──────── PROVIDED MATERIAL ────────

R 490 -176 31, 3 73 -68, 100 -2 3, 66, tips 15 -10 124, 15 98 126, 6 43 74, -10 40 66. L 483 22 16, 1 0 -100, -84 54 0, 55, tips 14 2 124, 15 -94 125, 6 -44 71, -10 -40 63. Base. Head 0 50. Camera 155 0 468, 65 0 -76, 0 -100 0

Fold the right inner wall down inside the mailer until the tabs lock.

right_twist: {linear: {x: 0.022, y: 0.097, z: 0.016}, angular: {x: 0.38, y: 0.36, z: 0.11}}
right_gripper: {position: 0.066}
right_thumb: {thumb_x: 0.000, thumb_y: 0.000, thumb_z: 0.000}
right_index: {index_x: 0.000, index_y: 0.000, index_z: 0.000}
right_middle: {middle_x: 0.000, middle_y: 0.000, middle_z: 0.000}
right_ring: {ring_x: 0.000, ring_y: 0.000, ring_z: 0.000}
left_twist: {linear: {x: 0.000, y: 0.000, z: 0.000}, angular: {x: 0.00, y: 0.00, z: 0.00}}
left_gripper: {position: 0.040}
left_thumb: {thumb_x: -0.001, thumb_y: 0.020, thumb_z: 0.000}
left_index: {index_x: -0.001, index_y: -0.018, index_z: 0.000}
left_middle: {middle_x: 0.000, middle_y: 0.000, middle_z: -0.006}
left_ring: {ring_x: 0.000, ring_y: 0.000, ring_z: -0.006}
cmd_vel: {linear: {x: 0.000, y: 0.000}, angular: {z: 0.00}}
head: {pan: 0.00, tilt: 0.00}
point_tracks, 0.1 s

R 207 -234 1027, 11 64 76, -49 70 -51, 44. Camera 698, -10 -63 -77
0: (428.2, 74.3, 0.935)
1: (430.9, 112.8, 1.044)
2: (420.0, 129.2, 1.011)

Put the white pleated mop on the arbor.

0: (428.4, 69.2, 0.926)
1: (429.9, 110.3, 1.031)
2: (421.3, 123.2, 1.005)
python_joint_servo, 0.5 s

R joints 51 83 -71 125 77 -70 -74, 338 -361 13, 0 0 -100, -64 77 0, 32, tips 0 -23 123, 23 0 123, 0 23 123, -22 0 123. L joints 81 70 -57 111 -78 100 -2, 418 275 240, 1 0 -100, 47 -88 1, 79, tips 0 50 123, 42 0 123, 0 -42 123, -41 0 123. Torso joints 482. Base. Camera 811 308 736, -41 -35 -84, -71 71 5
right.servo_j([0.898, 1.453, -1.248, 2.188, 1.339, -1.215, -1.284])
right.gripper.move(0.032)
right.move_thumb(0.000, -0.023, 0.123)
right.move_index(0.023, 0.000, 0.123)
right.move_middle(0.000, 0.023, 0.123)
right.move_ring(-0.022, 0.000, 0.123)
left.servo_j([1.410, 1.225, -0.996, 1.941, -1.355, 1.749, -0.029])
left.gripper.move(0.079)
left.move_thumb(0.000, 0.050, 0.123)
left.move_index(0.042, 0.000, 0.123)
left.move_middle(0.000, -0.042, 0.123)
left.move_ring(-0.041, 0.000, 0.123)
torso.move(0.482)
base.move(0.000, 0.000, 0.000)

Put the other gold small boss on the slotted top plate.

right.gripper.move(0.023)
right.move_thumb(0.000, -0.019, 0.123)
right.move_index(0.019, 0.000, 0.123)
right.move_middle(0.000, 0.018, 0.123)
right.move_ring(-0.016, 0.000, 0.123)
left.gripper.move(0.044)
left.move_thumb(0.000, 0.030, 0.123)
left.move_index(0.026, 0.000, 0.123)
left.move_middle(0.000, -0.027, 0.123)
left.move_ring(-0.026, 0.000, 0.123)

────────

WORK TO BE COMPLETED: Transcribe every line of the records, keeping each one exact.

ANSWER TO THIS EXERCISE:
R 490 -176 31, 3 73 -68, 100 -2 3, 66, tips 15 -10 124, 15 98 126, 6 43 74, -10 40 66. L 483 22 16, 1 0 -100, -84 54 0, 55, tips 14 2 124, 15 -94 125, 6 -44 71, -10 -40 63. Base. Head 0 50. Camera 155 0 468, 65 0 -76, 0 -100 0

Fold the right inner wall down inside the mailer until the tabs lock.

right_twist: {linear: {x: 0.022, y: 0.097, z: 0.016}, angular: {x: 0.38, y: 0.36, z: 0.11}}
right_gripper: {position: 0.066}
right_thumb: {thumb_x: 0.000, thumb_y: 0.000, thumb_z: 0.000}
right_index: {index_x: 0.000, index_y: 0.000, index_z: 0.000}
right_middle: {middle_x: 0.000, middle_y: 0.000, middle_z: 0.000}
right_ring: {ring_x: 0.000, ring_y: 0.000, ring_z: 0.000}
left_twist: {linear: {x: 0.000, y: 0.000, z: 0.000}, angular: {x: 0.00, y: 0.00, z: 0.00}}
left_gripper: {position: 0.040}
left_thumb: {thumb_x: -0.001, thumb_y: 0.020, thumb_z: 0.000}
left_index: {index_x: -0.001, index_y: -0.018, index_z: 0.000}
left_middle: {middle_x: 0.000, middle_y: 0.000, middle_z: -0.006}
left_ring: {ring_x: 0.000, ring_y: 0.000, ring_z: -0.006}
cmd_vel: {linear: {x: 0.000, y: 0.000}, angular: {z: 0.00}}
head: {pan: 0.00, tilt: 0.00}
point_tracks, 0.1 s

R 207 -234 1027, 11 64 76, -49 70 -51, 44. Camera 698, -10 -63 -77
0: (428.2, 74.3, 0.935)
1: (430.9, 112.8, 1.044)
2: (420.0, 129.2, 1.011)

Put the white pleated mop on the arbor.

0: (428.4, 69.2, 0.926)
1: (429.9, 110.3, 1.031)
2: (421.3, 123.2, 1.005)
python_joint_servo, 0.5 s

R joints 51 83 -71 125 77 -70 -74, 338 -361 13, 0 0 -100, -64 77 0, 32, tips 0 -23 123, 23 0 123, 0 23 123, -22 0 123. L joints 81 70 -57 111 -78 100 -2, 418 275 240, 1 0 -100, 47 -88 1, 79, tips 0 50 123, 42 0 123, 0 -42 123, -41 0 123. Torso joints 482. Base. Camera 811 308 736, -41 -35 -84, -71 71 5
right.servo_j([0.898, 1.453, -1.248, 2.188, 1.339, -1.215, -1.284])
right.gripper.move(0.032)
right.move_thumb(0.000, -0.023, 0.123)
right.move_index(0.023, 0.000, 0.123)
right.move_middle(0.000, 0.023, 0.123)
right.move_ring(-0.022, 0.000, 0.123)
left.servo_j([1.410, 1.225, -0.996, 1.941, -1.355, 1.749, -0.029])
left.gripper.move(0.079)
left.move_thumb(0.000, 0.050, 0.123)
left.move_index(0.042, 0.000, 0.123)
left.move_middle(0.000, -0.042, 0.123)
left.move_ring(-0.041, 0.000, 0.123)
torso.move(0.482)
base.move(0.000, 0.000, 0.000)

Put the other gold small boss on the slotted top plate.

right.gripper.move(0.023)
right.move_thumb(0.000, -0.019, 0.123)
right.move_index(0.019, 0.000, 0.123)
right.move_middle(0.000, 0.018, 0.123)
right.move_ring(-0.016, 0.000, 0.123)
left.gripper.move(0.044)
left.move_thumb(0.000, 0.030, 0.123)
left.move_index(0.026, 0.000, 0.123)
left.move_middle(0.000, -0.027, 0.123)
left.move_ring(-0.026, 0.000, 0.123)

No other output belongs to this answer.